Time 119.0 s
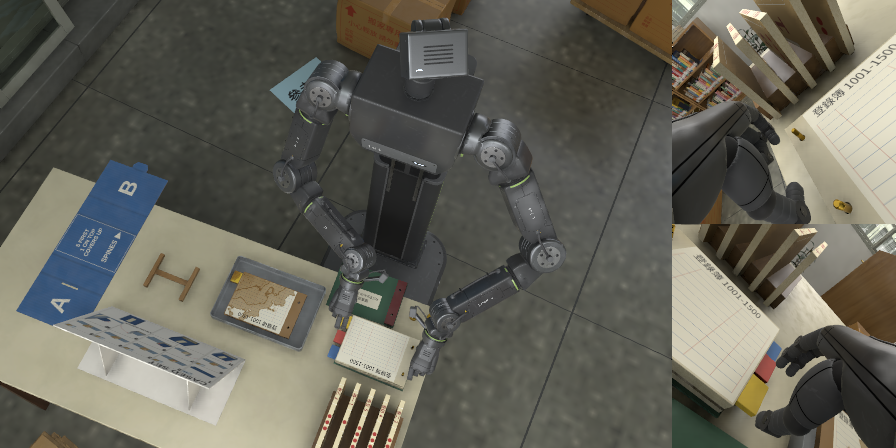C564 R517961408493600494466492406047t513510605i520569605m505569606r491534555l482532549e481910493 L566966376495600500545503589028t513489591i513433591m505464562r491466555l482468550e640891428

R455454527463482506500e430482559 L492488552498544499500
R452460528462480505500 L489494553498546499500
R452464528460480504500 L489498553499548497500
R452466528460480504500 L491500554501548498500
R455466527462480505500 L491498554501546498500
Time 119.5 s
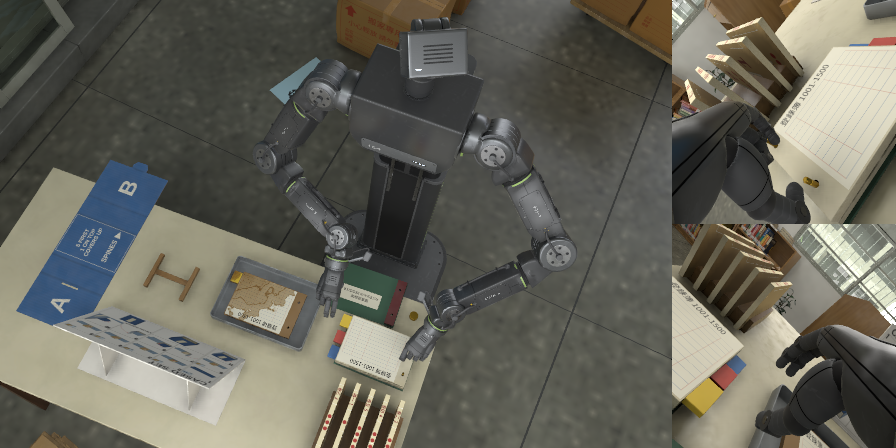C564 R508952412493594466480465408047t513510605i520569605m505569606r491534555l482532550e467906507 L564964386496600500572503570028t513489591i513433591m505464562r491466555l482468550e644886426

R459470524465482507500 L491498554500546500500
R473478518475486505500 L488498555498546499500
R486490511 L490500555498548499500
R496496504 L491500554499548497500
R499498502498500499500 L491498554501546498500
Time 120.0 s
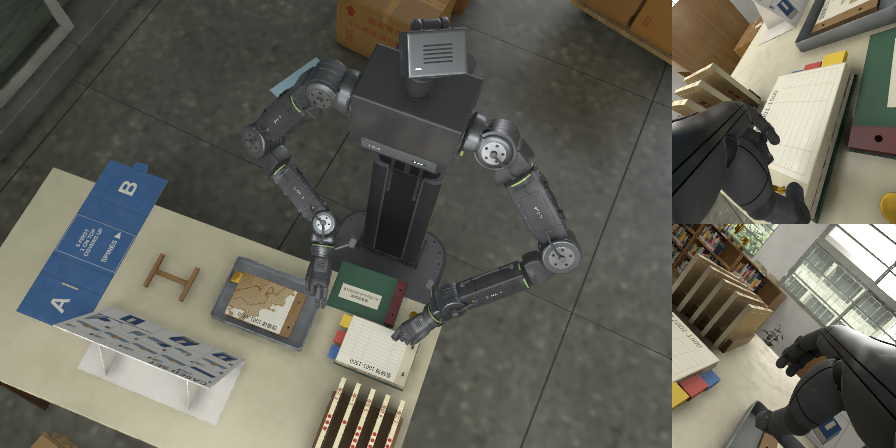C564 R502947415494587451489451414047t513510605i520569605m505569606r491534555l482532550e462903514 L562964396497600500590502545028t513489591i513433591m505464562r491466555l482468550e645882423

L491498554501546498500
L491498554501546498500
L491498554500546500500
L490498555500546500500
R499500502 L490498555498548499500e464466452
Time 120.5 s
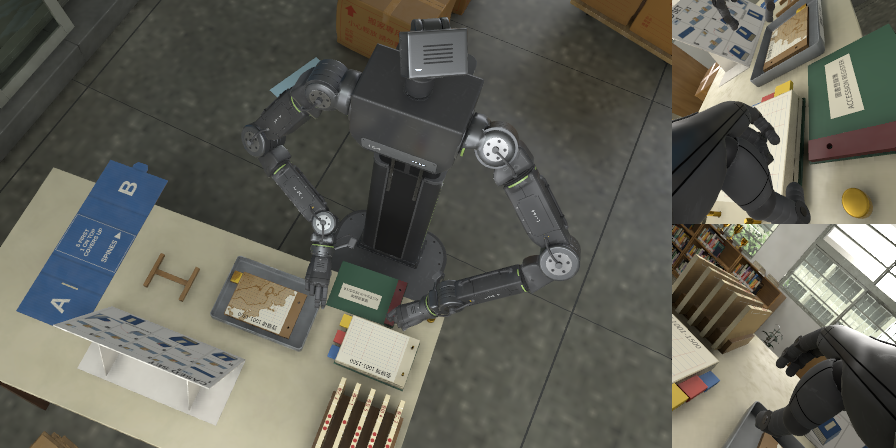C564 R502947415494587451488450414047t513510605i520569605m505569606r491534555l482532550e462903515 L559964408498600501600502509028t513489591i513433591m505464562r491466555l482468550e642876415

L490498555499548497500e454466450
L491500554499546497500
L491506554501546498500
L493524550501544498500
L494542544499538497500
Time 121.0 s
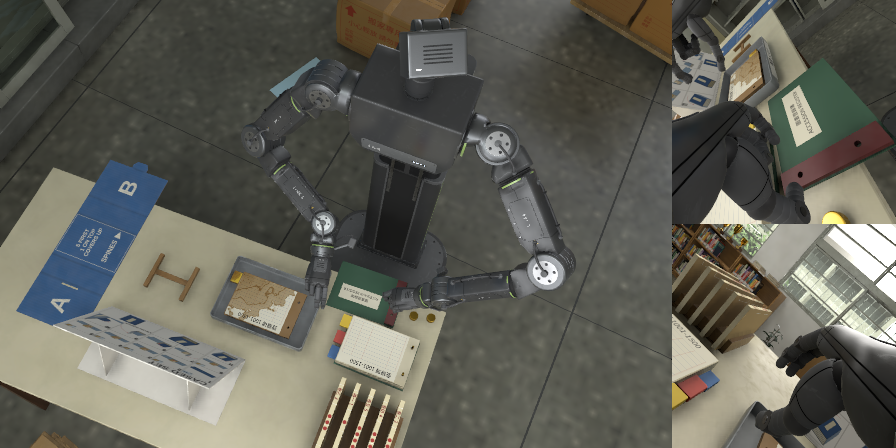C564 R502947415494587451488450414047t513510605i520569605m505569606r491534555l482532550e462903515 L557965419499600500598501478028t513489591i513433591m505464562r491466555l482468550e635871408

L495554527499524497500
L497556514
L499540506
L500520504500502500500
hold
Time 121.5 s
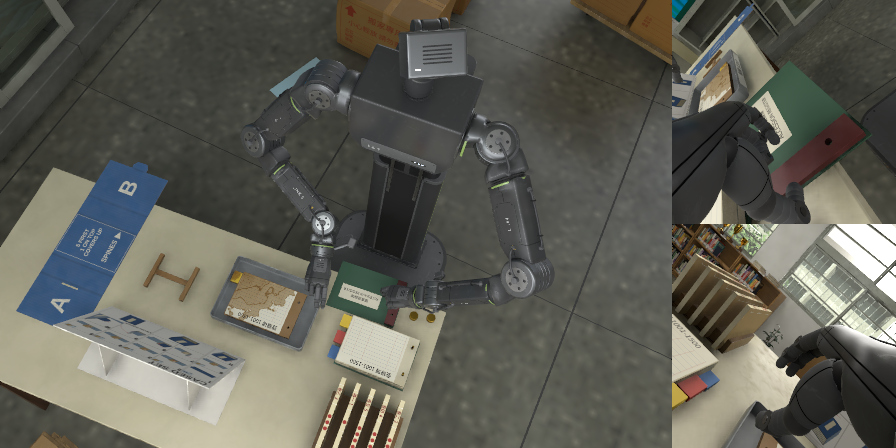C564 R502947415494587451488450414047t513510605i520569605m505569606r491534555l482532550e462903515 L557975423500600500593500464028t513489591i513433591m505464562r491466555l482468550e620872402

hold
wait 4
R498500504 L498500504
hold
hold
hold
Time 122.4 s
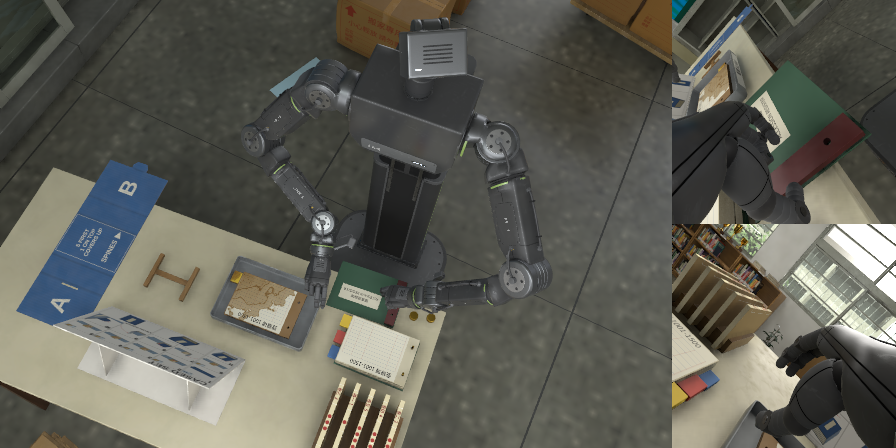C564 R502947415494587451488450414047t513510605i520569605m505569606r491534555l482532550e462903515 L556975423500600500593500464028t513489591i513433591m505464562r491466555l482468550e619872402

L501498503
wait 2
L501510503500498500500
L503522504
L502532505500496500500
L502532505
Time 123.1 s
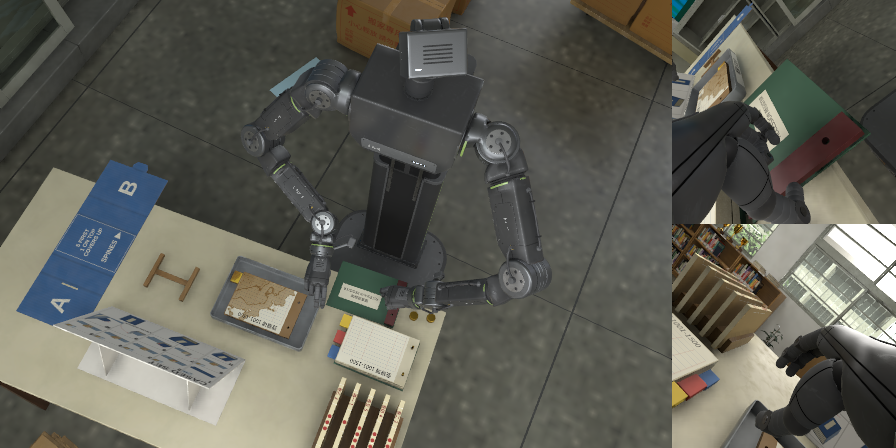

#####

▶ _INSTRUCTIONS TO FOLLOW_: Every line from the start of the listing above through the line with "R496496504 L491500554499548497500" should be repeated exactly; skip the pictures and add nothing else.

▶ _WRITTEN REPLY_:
Time 119.0 s
C564 R517961408493600494466492406047t513510605i520569605m505569606r491534555l482532549e481910493 L566966376495600500545503589028t513489591i513433591m505464562r491466555l482468550e640891428

R455454527463482506500e430482559 L492488552498544499500
R452460528462480505500 L489494553498546499500
R452464528460480504500 L489498553499548497500
R452466528460480504500 L491500554501548498500
R455466527462480505500 L491498554501546498500
Time 119.5 s
C564 R508952412493594466480465408047t513510605i520569605m505569606r491534555l482532550e467906507 L564964386496600500572503570028t513489591i513433591m505464562r491466555l482468550e644886426

R459470524465482507500 L491498554500546500500
R473478518475486505500 L488498555498546499500
R486490511 L490500555498548499500
R496496504 L491500554499548497500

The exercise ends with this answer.